Con la ayuda de Coscu y Brunenger, un joven pilarense pudo acceder a una silla de ruedas motorizada

Mariano Tapia sufrió una lesión medular en 2017 por la que permanece cuadripléjico. Los streamers más famosos de la Argentina se pusieron al hombro su causa y juntaron el dinero.
martes, 3 de mayo de 2022 · 12:02

"Fue todo una locura, ahora no voy a parar hasta conseguir todo lo que necesito", sentencia Mariano Tapia (29), con una alegría que se traduce en su forma de hablar y en el tono de su voz. Días atrás, la colecta que inició de la mano de familiares y amigos para conseguir una silla de ruedas motorizada para mejorar su calidad de vida, tomó una trascendencia impensada cuando Coscu y Brunenger, dos de los streamers más famosos de la Argentina, se pusieron al hombro su causa y lograron juntar el dinero necesario, unos 5.500 dólares. 

El primero en involucrarse con la cruzada fue Bruno “Brunenger” Kruszyn. El streamer de 18 años oriundo de Lanús, cuyas transmisiones pueden verse a través de la plataforma Booyah! tomó conocimiento de la historia de Mariano -que en 2017, a sus 24, quedó cuadripléjico a causa de una infección en la médula ósea- y decidió visitarlo junto a su padres en su casa del barrio La Loma de Del Viso.

Ese encuentro fue el puntapié para que Brunenger decidiera sumarse a la colecta a través de sus transmisiones en vivo. Hasta entonces, la familia había logrado reunir unos 1800 dólares y la distancia con la silla de ruedas seguía siendo muy larga. 

"Mientras transmitía en vivo la gente iba donando y Bruno iba haciendo retos para recaudar en dólares", contó Mariano. Así es que a través de Mercado Pago y de la plataforma Pay Pal para las donaciones internacionales, se recaudaron otros 1500 dólares.

Fue entonces cuando Coscu (30), el streamer más famoso de la Argentina, que a fines del año pasado fue invitado por el propio Lionel Messi a compartir un asado en su casa de Barcelona,  entró en escena para donar el dinero restante.

"Lo estaba viendo en vivo y aparece Coscu y en un chat diciendo: yo pongo lo que falta", recuerda el joven que -algo incrédulo- buscó corroborar el gesto antes de ilusionarse. "Fui a Twitter y vi que Coscu en su cuenta oficial puso que iba a aportar lo que faltaba (2.200 dólares), ahí me puse a llorar". "Fueron muchos años de lucha y en menos de un mes conseguimos la silla de ruedas", afirmó emocionado.

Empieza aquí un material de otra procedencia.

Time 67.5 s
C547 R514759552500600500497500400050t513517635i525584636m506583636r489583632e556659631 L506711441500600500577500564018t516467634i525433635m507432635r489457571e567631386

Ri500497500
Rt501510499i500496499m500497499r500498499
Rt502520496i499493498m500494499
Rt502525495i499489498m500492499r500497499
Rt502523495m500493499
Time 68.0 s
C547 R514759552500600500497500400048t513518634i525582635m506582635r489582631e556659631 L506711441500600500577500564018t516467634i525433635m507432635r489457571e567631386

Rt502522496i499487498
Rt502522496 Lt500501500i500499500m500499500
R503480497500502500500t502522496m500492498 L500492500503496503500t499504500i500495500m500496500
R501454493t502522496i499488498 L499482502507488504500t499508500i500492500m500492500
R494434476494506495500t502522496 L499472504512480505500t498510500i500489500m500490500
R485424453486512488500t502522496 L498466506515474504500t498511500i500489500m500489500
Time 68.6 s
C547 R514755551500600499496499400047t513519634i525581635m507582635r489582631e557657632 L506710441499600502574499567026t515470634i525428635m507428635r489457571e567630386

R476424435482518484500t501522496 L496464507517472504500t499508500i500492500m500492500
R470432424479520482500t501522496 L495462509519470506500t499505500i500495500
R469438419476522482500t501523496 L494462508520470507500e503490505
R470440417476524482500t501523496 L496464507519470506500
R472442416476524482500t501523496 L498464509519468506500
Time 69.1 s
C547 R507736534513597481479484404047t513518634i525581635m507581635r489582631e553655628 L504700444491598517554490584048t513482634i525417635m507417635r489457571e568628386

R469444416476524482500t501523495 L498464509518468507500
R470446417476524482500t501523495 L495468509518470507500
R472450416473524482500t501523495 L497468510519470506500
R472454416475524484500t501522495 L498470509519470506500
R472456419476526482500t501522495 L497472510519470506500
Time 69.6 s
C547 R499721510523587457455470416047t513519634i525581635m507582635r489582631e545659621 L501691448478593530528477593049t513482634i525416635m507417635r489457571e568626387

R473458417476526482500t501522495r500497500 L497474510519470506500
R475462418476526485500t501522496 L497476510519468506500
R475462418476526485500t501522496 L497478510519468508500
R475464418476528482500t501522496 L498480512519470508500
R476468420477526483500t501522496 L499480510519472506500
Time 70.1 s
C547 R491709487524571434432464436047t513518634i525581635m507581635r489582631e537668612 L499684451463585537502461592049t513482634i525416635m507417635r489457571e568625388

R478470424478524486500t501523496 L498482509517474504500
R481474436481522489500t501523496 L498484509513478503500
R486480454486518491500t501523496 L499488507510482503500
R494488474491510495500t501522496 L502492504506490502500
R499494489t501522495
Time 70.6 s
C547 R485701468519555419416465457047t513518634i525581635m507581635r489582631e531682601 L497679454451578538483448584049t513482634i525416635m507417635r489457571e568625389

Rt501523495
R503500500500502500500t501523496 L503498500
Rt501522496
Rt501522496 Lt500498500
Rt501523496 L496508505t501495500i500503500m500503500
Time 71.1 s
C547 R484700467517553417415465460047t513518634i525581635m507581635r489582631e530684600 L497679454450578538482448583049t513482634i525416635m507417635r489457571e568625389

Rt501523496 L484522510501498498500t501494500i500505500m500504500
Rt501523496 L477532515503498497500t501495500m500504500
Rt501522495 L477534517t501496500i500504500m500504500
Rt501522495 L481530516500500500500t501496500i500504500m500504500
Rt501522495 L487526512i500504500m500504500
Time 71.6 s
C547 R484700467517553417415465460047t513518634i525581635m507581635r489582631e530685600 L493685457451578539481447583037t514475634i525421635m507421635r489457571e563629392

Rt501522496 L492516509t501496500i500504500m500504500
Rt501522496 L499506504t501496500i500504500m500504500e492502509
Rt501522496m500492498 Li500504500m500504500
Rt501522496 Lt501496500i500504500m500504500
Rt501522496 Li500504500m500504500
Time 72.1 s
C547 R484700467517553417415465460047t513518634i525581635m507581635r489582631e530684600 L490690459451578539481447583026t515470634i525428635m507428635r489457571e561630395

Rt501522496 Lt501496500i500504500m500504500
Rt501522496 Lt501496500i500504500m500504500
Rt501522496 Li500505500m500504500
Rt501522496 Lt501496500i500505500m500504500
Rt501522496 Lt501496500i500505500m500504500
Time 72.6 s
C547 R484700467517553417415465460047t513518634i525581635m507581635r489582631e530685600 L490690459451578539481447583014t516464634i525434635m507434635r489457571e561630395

Con el dinero reunido, esta semana se concretará la compra de la silla -cuyo valor en pesos es de 1.200.000- en una ortopedia del barrio porteño de Belgrano. 

En cuanto a las características del aparato, Mariano destaca que "es motorizada y es a medida, yo mido 1,80, tengo las piernas muy largas y peso 50 kilos, tiene que tener almohadones anti escaras, y también se hace cama". 

"Esto es el comienzo para mi", anticipó, para agregar que "ahora voy a pelear por otra silla que me permita salir a pasear, por tener un ayudante terapéutico y porque me asfalten la calle". 

Sobre el último punto, señaló que si bien la mayoría de las arterias de su barrio están pavimentadas, no ocurre lo mismo con la de su casa, la calle Mercedes de las Carreras, lo que le dificulta poder salir de su hogar. 

"Yo trabajaba, uno no está acostumbrado a pedir, además uno siempre se cree autosuficiente, pero es lindo pedir ayuda cuando uno la necesita y saber que nada es imposible", reflexionó el joven. 

Los problemas de salud de Mariano se iniciaron a sus 24 años cuando lo que en apariencia era un problema sencillo -un grano en el codo- se complicó de tal forma que la infección le afectó la médula ósea. Cuando el diagnóstico fue certero, el joven ya había perdido la movilidad desde el cuello hacia abajo. 

Tras dos años de internaciones y rehabilitación, volvió a su casa del barrio La Loma en el 2019. Desde entonces, transcurre sus horas entre controles médicos, traslados en ambulancia y el hobbie que desarrolló a partir de su nueva condición: la pintura. 

A la espera de su primera exposición en la Cooperativa Telefónica de Del Viso, adelanta que esa vocación es tan solo una de tantas. "Todos me dicen que me dedique a ser youtuber, aunque las computadoras para hacerlo son muy caras. Pero creo que con esta nueva silla, sintiéndome cómodo voy a poder pensar muchas cosas", concluyó.